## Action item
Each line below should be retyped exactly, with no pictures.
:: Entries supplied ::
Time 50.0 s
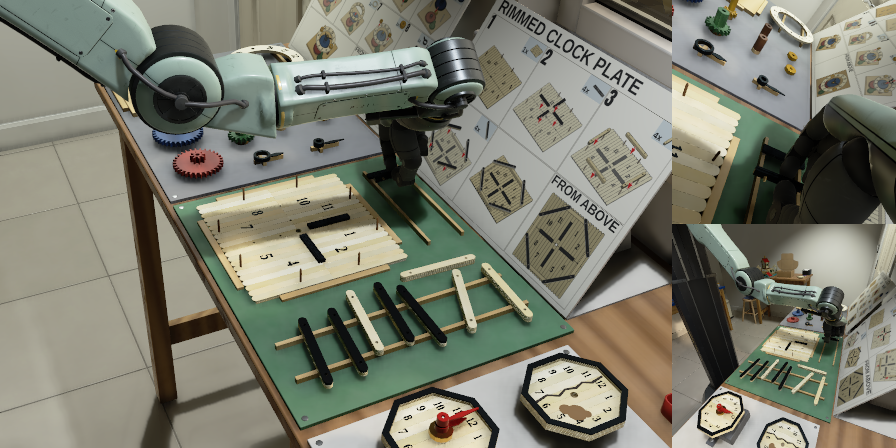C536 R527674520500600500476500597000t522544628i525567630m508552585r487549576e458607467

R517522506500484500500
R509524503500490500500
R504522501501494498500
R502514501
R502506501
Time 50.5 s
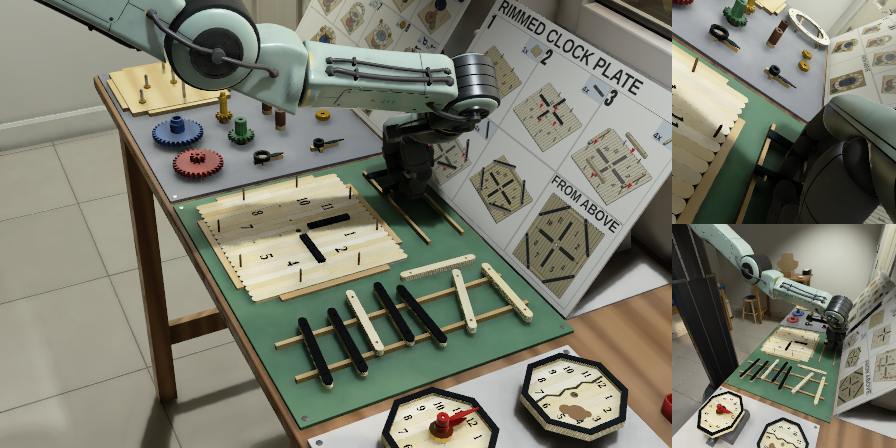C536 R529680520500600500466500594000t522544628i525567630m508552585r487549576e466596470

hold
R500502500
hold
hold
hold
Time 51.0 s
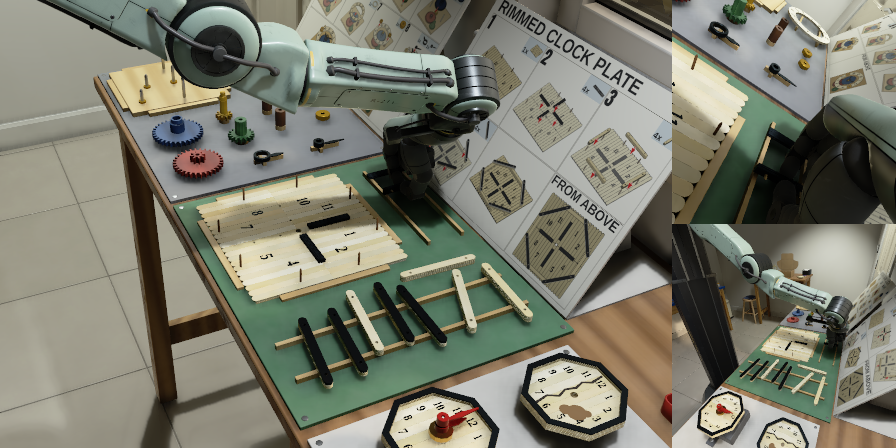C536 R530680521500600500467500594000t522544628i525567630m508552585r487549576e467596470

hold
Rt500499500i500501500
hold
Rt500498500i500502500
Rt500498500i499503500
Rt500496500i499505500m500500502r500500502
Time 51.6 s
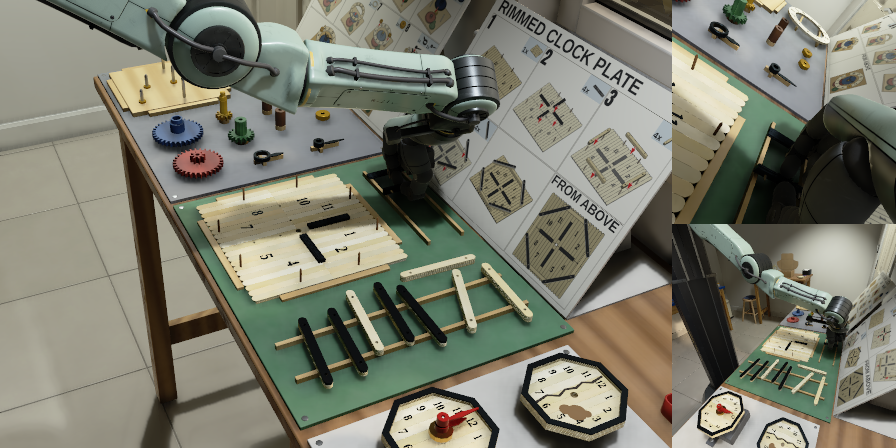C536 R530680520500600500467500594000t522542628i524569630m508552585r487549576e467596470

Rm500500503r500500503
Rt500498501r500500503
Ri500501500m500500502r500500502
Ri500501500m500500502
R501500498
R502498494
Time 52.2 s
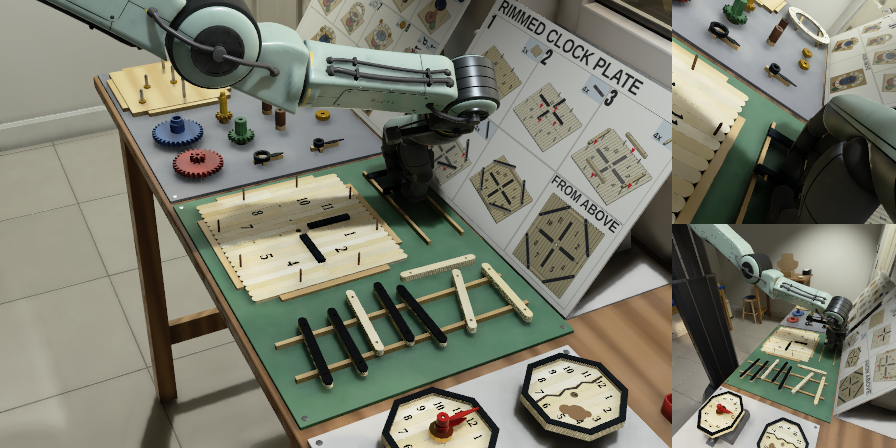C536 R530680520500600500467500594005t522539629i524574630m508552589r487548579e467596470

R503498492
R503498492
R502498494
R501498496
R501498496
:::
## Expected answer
Time 50.0 s
C536 R527674520500600500476500597000t522544628i525567630m508552585r487549576e458607467

R517522506500484500500
R509524503500490500500
R504522501501494498500
R502514501
R502506501
Time 50.5 s
C536 R529680520500600500466500594000t522544628i525567630m508552585r487549576e466596470

hold
R500502500
hold
hold
hold
Time 51.0 s
C536 R530680521500600500467500594000t522544628i525567630m508552585r487549576e467596470

hold
Rt500499500i500501500
hold
Rt500498500i500502500
Rt500498500i499503500
Rt500496500i499505500m500500502r500500502
Time 51.6 s
C536 R530680520500600500467500594000t522542628i524569630m508552585r487549576e467596470

Rm500500503r500500503
Rt500498501r500500503
Ri500501500m500500502r500500502
Ri500501500m500500502
R501500498
R502498494
Time 52.2 s
C536 R530680520500600500467500594005t522539629i524574630m508552589r487548579e467596470

R503498492
R503498492
R502498494
R501498496
R501498496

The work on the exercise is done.